After two weeks of impeachment proceedings, on Wednesday, Feb. 5, the U.S. Senate voted to acquit President Donald Trump on both counts in his impeachment trial. Trump had been impeached on two counts: abuse of power and obstruction of Congress. Forty-eight senators supported a verdict of guilty on Article I, abuse of power, with 52 voting not guilty. Forty-seven senators supported a verdict of guilty on Article II, obstruction of Congress, with 53 voting not guilty. In order to convict Trump on either Article I or Article II, the Senate would have had to have reached 67 votes in favor of finding Trump guilty on each count in order to remove him from office.
After a divisive two-week process, votes for and against Trump’s removal from office adhered relatively closely to party lines. However, Sen. Mitt Romney, a Republican from Utah, voted in favor of convicting and removing Trump on Article I. Romney went on to acknowledge that he felt compelled by the oath he swore in Trump’s case to act on his conviction that the president’s actions were grievously wrong and expects to be denounced by the party in the fallout of the proceedings. Romney is the first senator to vote against his party during an impeachment proceeding.
In a statement to NBC, Stephanie Grisham, the press secretary of the White House, noted that the outcome marks “full vindication and exoneration” for Trump.
“This entire effort by the Democrats was aimed at overturning the results of the 2016 election and interfering with the 2020 election,” Grisham said, after referring to Romney as a failed Republican presidential candidate.
In an op-ed penned to the Washington Post after the proceedings, the seven Democratic House impeachment managers defended the necessity for the impeachment proceedings. Reps. Adam Schiff of California, Jerrold Nadler of New York, Zoe Lofgren of California, Hakeem Jeffries of New York, Val Demings of Florida, Sylvia Garcia of Texas and Jason Crow of Colorado were nominated as the Democratic House managers during the impeachment trial of President Trump.

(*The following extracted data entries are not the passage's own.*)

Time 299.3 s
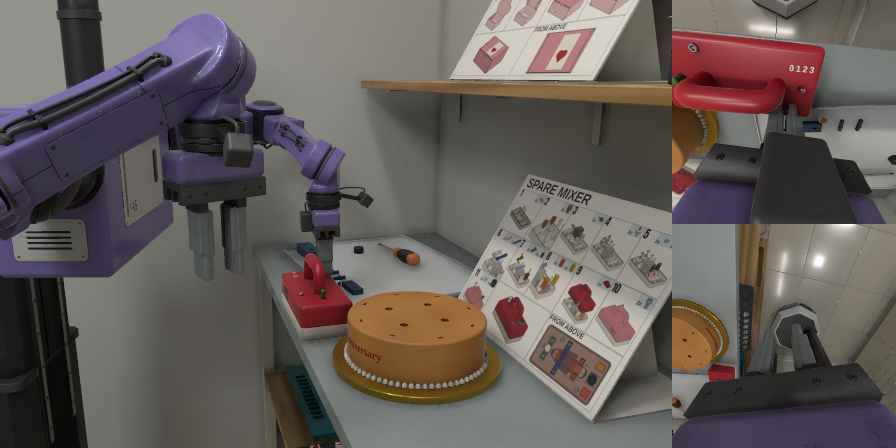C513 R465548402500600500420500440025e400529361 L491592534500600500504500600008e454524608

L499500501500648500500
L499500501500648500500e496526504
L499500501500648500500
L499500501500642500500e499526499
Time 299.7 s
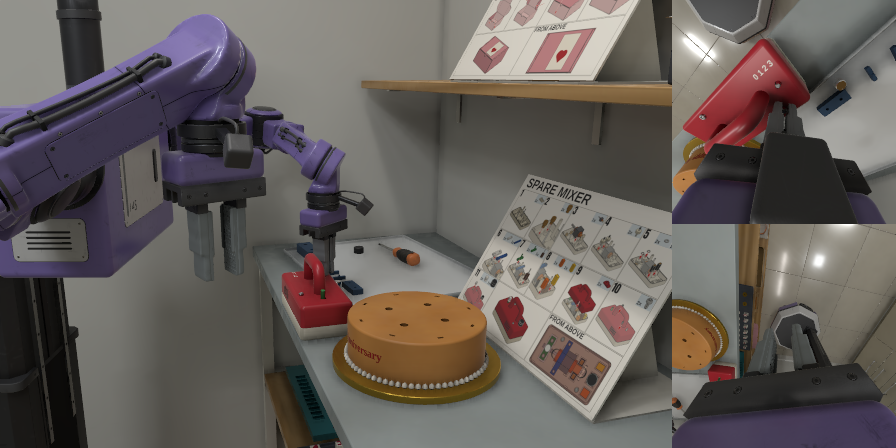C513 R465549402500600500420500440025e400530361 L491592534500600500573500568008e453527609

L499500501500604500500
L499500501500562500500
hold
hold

“Over the past two weeks, we have argued the impeachment case against President Trump, presenting overwhelming evidence that he solicited foreign interference to cheat in the next election and jeopardized our national security by withholding hundreds of millions of dollars in security assistance to pressure Ukraine to do his political bidding. When the president got caught and his scheme was exposed, he tried to cover it up and obstruct Congress’s investigation in an unprecedented fashion. As the trial progressed, a growing number of Republican senators acknowledged that the House had proved the president’s serious misconduct,” the representatives wrote. “Republican leadership in the Senate had the power to conceal the president’s full misconduct during the trial by disallowing witnesses and documents, but they cannot keep the full, ugly truth of the president’s conduct, and that of all the president’s men, from the American people. Not for long.”
The op-ed references the vote from the previous week’s proceedings, in which Republicans voted down the motion to introduce key witnesses, such as former national security advisor John Bolton. The Senate had voted on Friday, Jan. 31, on whether to invite witnesses and corresponding documents with 51 Republicans voting against introducing witnesses. Two senators, Sens. Romney and Susan Collins of Maine, crossed the aisle and voted in favor of allowing witnesses. However, Sen. Collins did not step across the aisle during the vote for conviction or acquittal.
In a statement to the press, Collins stated that she felt as though Trump would learn from his trial, but later rescinded the quote, saying that “her belief that President Trump had learned a lesson from impeachment” may not be correct.
“That may be aspirational,” Collins later said.
She also defended her vote in favor of acquittal, saying that she felt she had done her duty.
“I think it’s important to understand that when you’re in an impeachment trial, you consider the evidence that is before you,” Collins noted. “You don’t try to make predictions. You consider the evidence that’s before you. In this case, the evidence did not meet the high bar that’s established by the Constitution for immediate removal of the president from office. So that was the basis for my decision.”
Following the impeachment proceedings, Trump fired three witnesses. Lt. Col. Alexander Vindman, a key witness, was ousted on Friday afternoon, followed by his twin brother Lt. Col. Yevgeny Vindman some 15 minutes later. Trump also dismissed Gordon Sondaland, who had acted as the U.S. ambassador to the European Union. Democrats and Republicans have noted that these firings seem indicative of retaliatory action, and have voiced disapproval.